Paniquito no mercado deve passar, mas é lembrete de que dinheiro barato acabará.
ESSE REMELEXO no mercado americano vai espalhar brasa sobre o Brasil? Quem soubesse com certeza tal coisa não contaria a ninguém ficaria rico.
Desde maio de 2013 espera-se que poderia haver algum problema quando o banco central dos EUA (Fed) decidisse elevar a taxa básica de juros para valer, quando a inflação voltasse, com o crescimento maior de economia e salários. Apesar de alarmes anuais, nada acontecera. Mas a era de dinheiro barato no mundo rico vai acabar, seja com um murmúrio ou com uma explosão.
Juros em alta costumam derrubar Bolsas, para começar. Aqui, elevariam juros e dólar, prejudicando nosso minicrescimento. Além do mais, em viradas econômicas ou financeiras, não raro descobre-se que o mercado estava fazendo apostas malucas, o que pode causar desastres históricos, como em 2007-08. Nesse caso, estaríamos estrepados, ainda mais agora, que temos água pelo nariz. Marola nos afoga.
Desde 2013, o Fed eleva os juros devagarinho. Muita gente graúda e entendida diz que o crescimento do mundo rico será baixo por muito tempo, que não haverá inflação relevante e, assim, não haveria alta rápida de juros. Os EUA vão completar uma década com taxa de juros de curto prazo em torno de zero.
Há quem diga, porém, que o país estaria, enfim, crescendo além da conta, com desemprego baixo demais, salários em alta e, de resto, sem a muleta da desinflação mundial propiciada até faz pouco pela China, que despejava produtos cada vez mais baratos no resto do planeta.
O que o Brasil pode fazer? No essencial, o que precisa fazer, com ou sem crise lá fora: conter o endividamento do governo. Com dívida alta e esse crescimento raquítico, uma alta de juros vai nos levar à breca.
A bagunça destes dias piorou porque a variação do preço das ações provocou perdas pesadas em um desses cantos esquisitos do mercado, até sexta-feira (2) muito rentável. Dinheiro posto em exchange traded notes (ETNs) evaporou.

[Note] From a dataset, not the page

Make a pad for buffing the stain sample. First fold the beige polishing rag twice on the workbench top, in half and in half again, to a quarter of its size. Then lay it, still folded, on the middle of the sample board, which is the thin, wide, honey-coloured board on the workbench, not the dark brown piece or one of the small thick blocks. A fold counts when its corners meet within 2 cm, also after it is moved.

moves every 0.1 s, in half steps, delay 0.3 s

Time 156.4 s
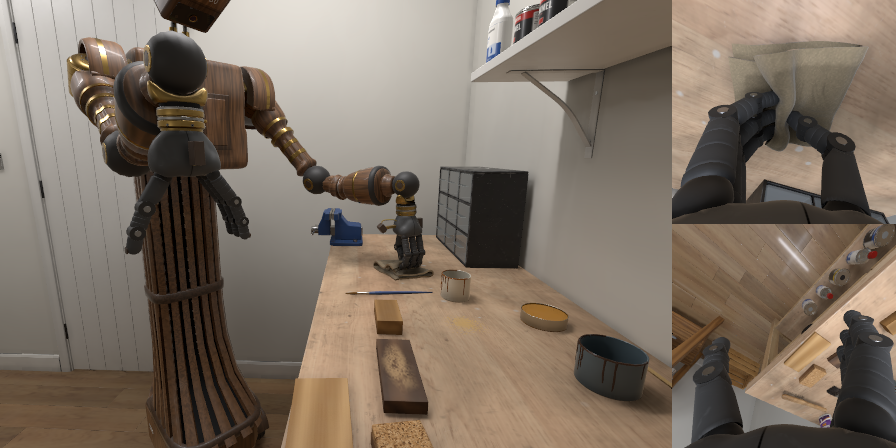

Houve turumbamba também em exchange traded funds (ETFs, aplicações que pretendem replicar a variação de preços de um ou mais ativos, como um índice de Bolsa, mas baseadas na posse de parte desses ativos).
As ETNs são títulos de dívida emitidos por bancos, um contrato em que um banco promete pagar a rentabilidade de um índice financeiro qualquer (como a variação de um índice de ações, para dar um exemplo de jardim da infância) e, talvez, também rendimentos atrelados de modo criativo a outro ativo.
No negócio que deu mais prejuízo, o contrato vendido por bancos era atrelado a um índice de volatilidade (variação) do mercado de ações, o VIX, por sua vez baseado na variação do preço das opções de negócios com as ações do índice S&P 500.
Em suma, ganhou-se dinheiro apostando na variação anormalmente baixa do preço das ações. O remelexo desde sexta-feira bastou para levar o VIX ao nível mais alto desde 2015.
Houve perdas totais em vários ETNs. Tentativas de evitar mais danos e riscos e de cobrir buracos levam a compras e vendas desesperadas, com efeitos em cadeia, para resumir história muito enrolada. Mais uma vez, o rabo abanou o cachorro: um canto do mercado balançou o coreto inteiro. Mas esse foi apenas sintoma de mudança maior.